Num país que se desse ao respeito, o Banco de Portugal já teria mostrado o cartão amarelo à Fosun, e o Governo já teria explicado ao embaixador da China que Portugal não é ‘o da Joana’

Com o controlo da EDP, da REN, da Fidelidade e do BCP, a China instalou-se no coração da economia nacional. Tudo bem? Nem tanto. O investimento estrangeiro é bem-vindo, mas… com regras!

Os três maiores investidores dão indicações contraditórias. De um lado, as estatais China Three Gorges (EDP) e State Grid (REN). Chegaram de mansinho e assim continuam. No polo oposto, a privada Fosun. Aterrou a anunciar charters carregados de dólares, comprou a Fidelidade, e depois o BCP, coroando um percurso que explica o triunfalismo: «Portugal é o melhor país na Europa para investir»  (Dinheiro Vivo, 22/06/2015); «Portugal é a nossa segunda casa” (Jornal de Negócios, 30/09/2019). 

Mas há sinais intrigantes: o líder da Fosun esteve misteriosamente desaparecido, responsáveis de topo foram investigados… mas nada aconteceu. Poderia supor-se que a empresa escapa ao controlo estatal, mas isso não existe na China. Mais provável é a Fosun estar a ser usada como agente provocador, para testar até onde vai a permissividade… das autoridades portuguesas.  

As ‘liberdades’ da Fosun em Portugal são um caso de estudo. Com o maior desplante, fez retornar à casa-mãe os mil milhões investidos na Fidelidade, num autêntico ‘negócio da China’, que lhe permite controlar 30% do mercado segurador… com ZERO de desembolso. No BCP, afastou os angolanos da Sonangol e estabeleceu um sistema de vasos comunicantes com a Fidelidade, de onde vem a ‘a voz do dono’.

Para perceber a causa das coisas, é preciso seguir o fio condutor que liga Hong Kong aos fiéis do falecido Stanley Ho e une os vértices do triângulo mágico de Lisboa: CGD, Stanley Ho e BCP.  

CGD. No início de 2014, a Fosun comprou 80% da Caixa Seguros e selou uma parceria com a CGD, que mantém 15% da holding da Fidelidade e da Multicare. 

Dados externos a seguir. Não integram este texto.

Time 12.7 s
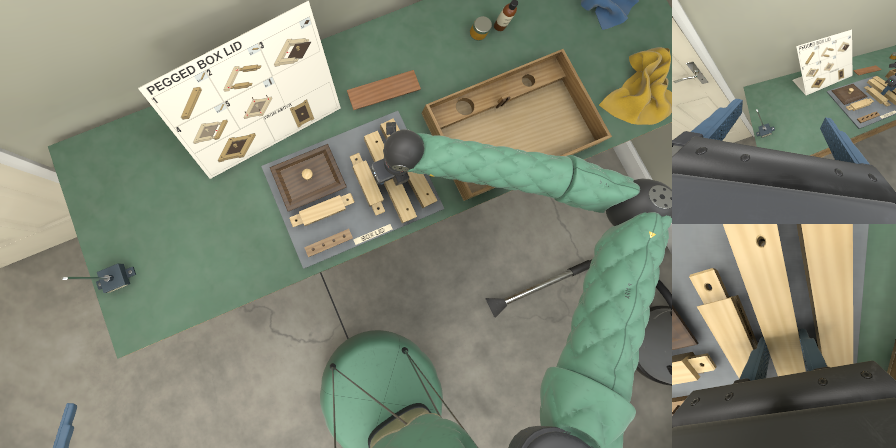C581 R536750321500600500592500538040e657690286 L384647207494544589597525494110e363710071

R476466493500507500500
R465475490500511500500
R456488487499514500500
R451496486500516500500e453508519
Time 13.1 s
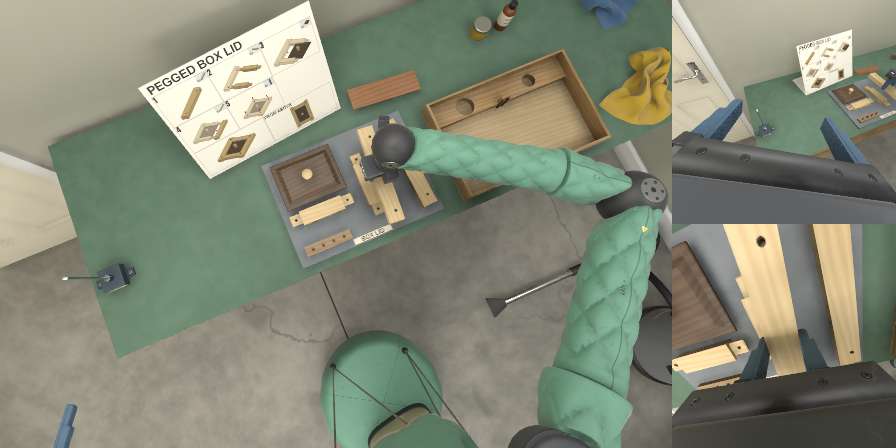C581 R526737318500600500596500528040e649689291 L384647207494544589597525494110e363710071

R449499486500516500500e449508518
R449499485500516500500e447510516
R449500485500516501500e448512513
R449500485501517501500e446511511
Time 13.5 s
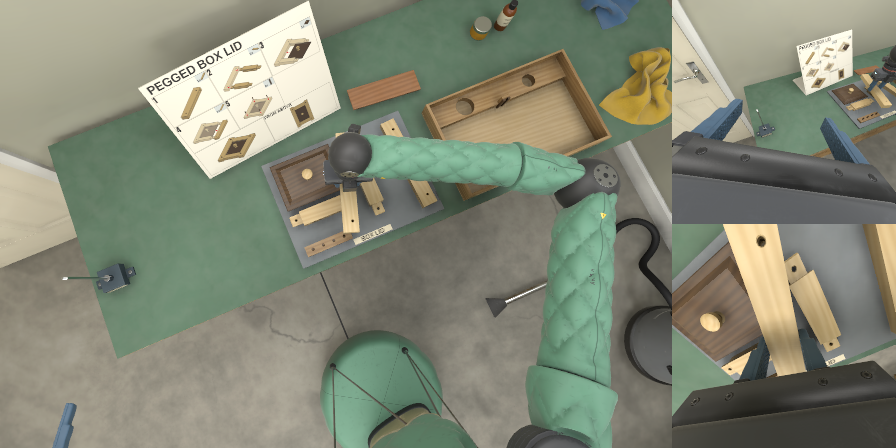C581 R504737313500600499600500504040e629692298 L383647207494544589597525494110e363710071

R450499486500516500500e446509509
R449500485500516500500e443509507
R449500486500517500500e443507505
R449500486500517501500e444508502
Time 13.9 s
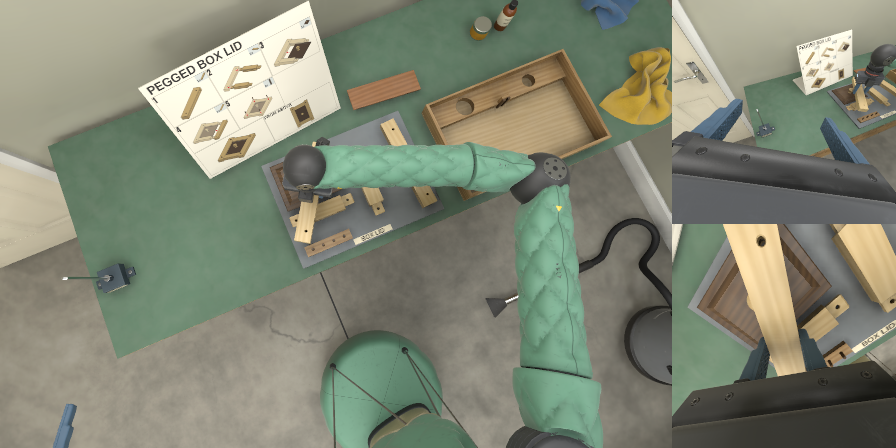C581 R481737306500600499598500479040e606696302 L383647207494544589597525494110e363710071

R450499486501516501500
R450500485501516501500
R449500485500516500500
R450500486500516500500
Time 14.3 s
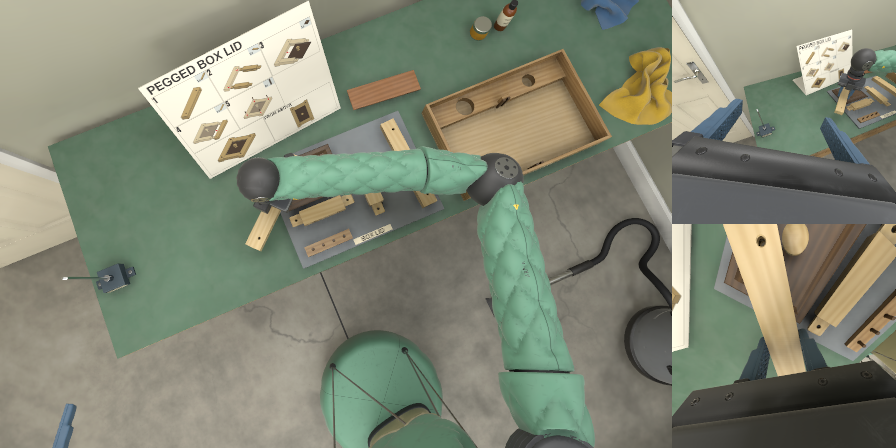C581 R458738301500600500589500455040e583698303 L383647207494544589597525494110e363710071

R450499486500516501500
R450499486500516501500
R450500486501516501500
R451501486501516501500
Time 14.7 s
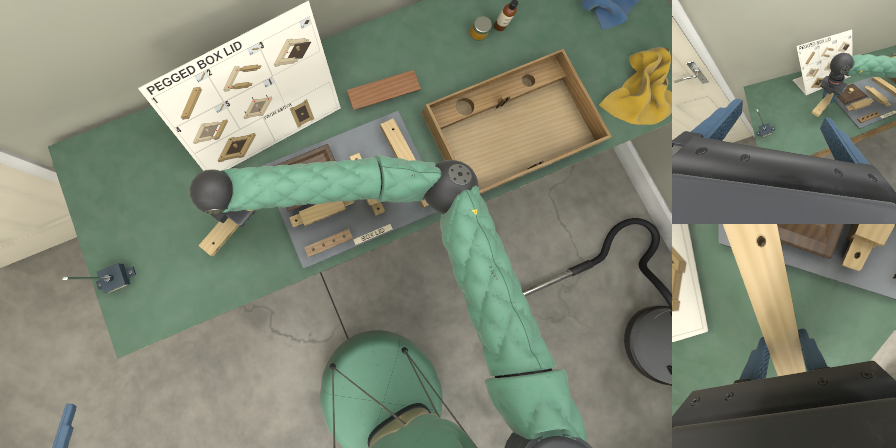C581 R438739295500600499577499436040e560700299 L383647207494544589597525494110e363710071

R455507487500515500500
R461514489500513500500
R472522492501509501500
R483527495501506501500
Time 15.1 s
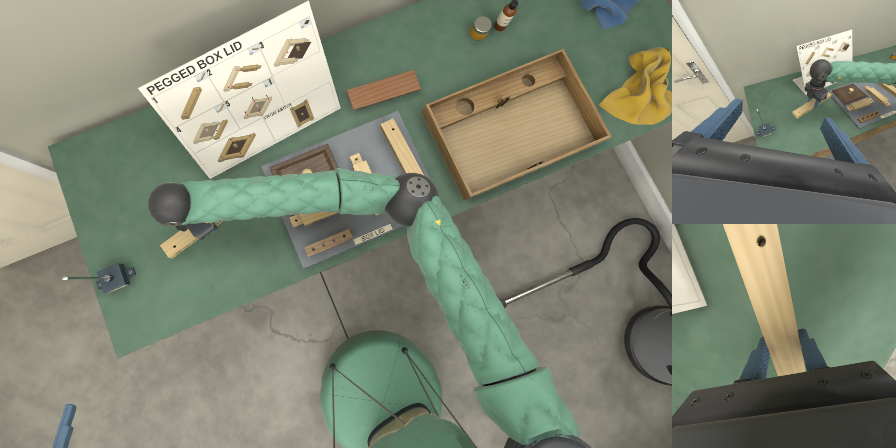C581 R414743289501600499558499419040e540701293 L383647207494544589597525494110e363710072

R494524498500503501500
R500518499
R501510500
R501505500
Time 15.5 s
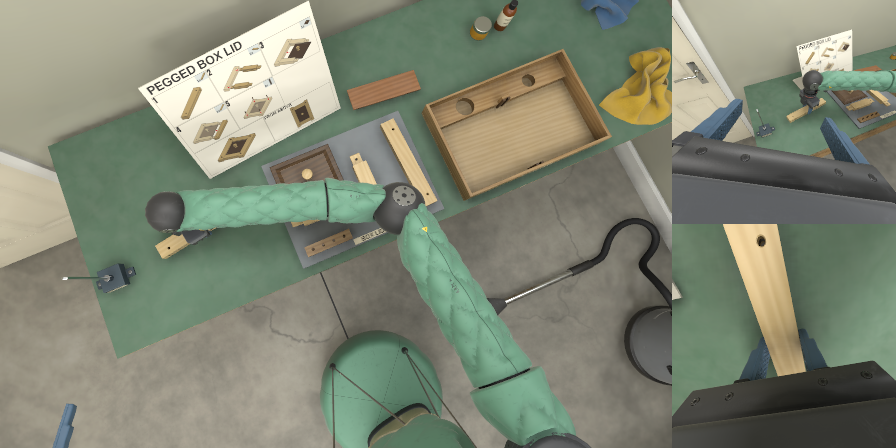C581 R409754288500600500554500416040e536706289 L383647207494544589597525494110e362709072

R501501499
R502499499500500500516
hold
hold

Família Ho. Em 2011, Pansy Ho, filha do magnata, veio de Hong Kong para tomar assento na administração do BCP. Cinco anos depois, a Fosun entrou pela porta grande. Coincidência? Pouco provável, para quem conheça as subtilezas dos negócios da China e saiba que, no século IV antes de Cristo, já Sun Tzu tinha escrito a Arte da Guerra, o primeiro manual de estratégia militar.

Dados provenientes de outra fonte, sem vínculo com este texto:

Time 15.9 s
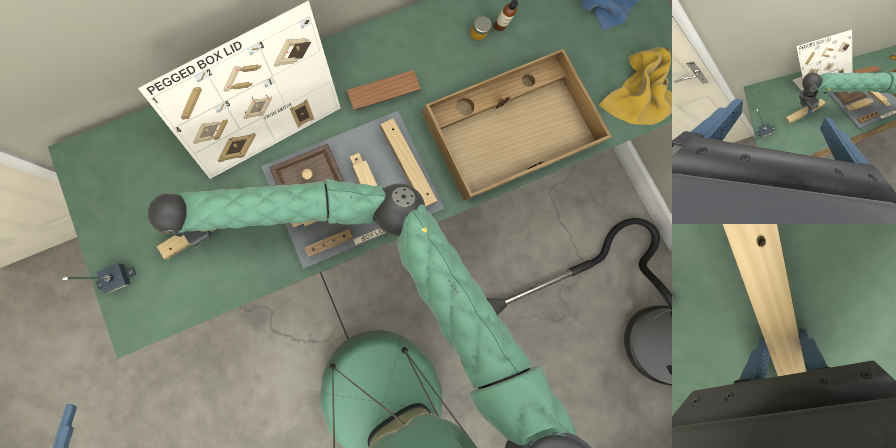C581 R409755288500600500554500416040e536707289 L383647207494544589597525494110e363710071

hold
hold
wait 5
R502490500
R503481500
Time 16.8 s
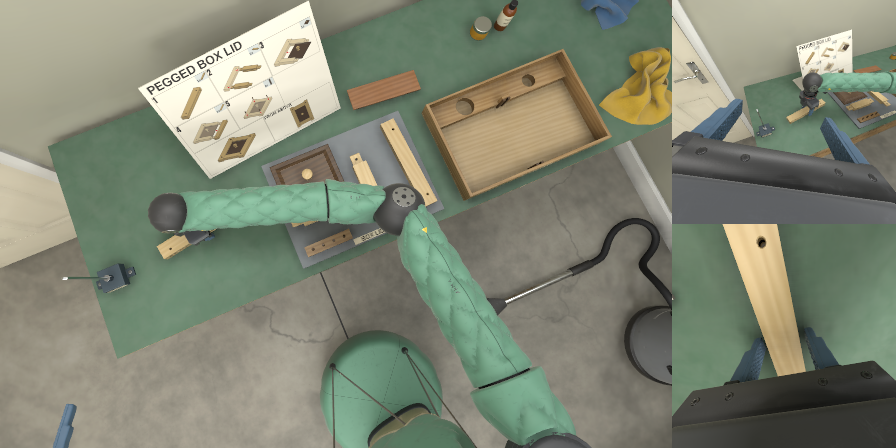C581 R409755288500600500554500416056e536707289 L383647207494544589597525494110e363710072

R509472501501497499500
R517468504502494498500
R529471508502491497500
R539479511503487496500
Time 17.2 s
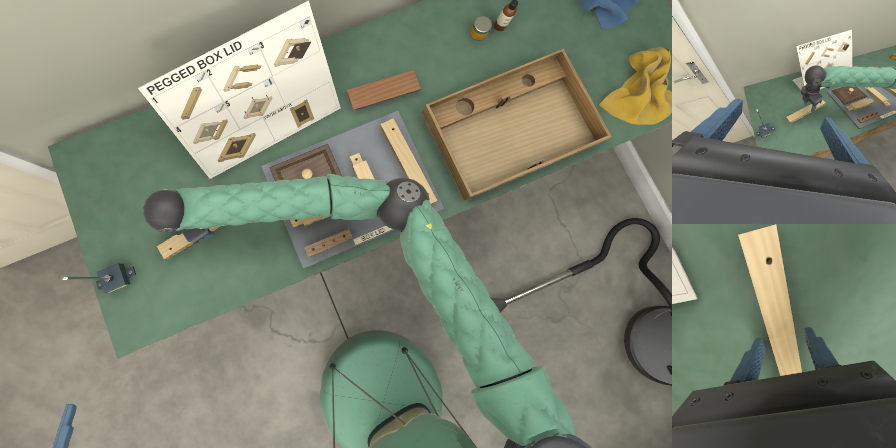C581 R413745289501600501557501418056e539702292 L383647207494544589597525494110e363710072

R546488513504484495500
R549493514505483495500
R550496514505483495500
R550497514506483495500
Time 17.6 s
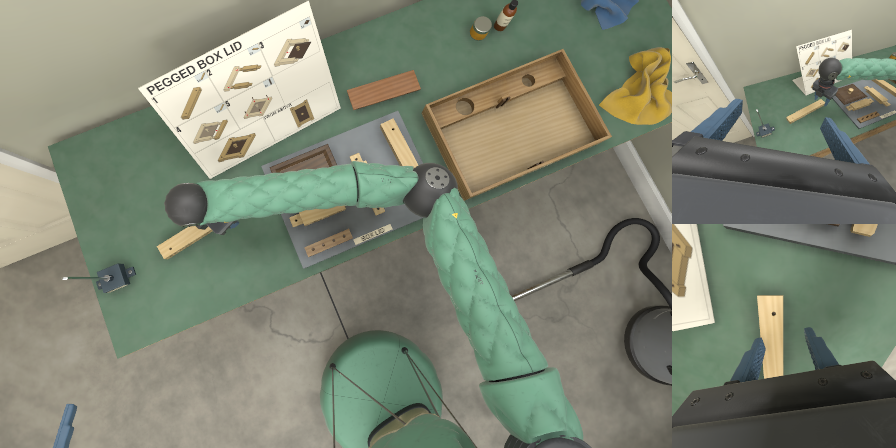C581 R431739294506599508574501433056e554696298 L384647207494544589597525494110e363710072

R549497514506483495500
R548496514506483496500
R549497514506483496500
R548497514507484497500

BCP. A partir do BCP, a China e a Fosun dispõem de uma ponta de lança para a penetração na Polónia: o Millennium Bank – um verdadeiro presente caído dos céus. Só não avançaram ainda porque a Fosun preferiu alimentar a vergonhosa perseguição aos antigos administradores que vem de 2012, uma opção em que não se vislumbra outro interesse que o de perpetuar a fragmentação do poder. A desvalorização do BCP é assunto sério, mas as autoridades assobiam para o lado… com receio de incomodarem a China.

Num país que se desse ao respeito, o Banco de Portugal já teria mostrado o cartão amarelo à Fosun, e o Governo já teria explicado ao embaixador da China que Portugal não é ‘o da Joana’. Infelizmente, não é o nosso caso. Mas é o da Polónia, onde a Fosun vai aprender a respeitar os locais.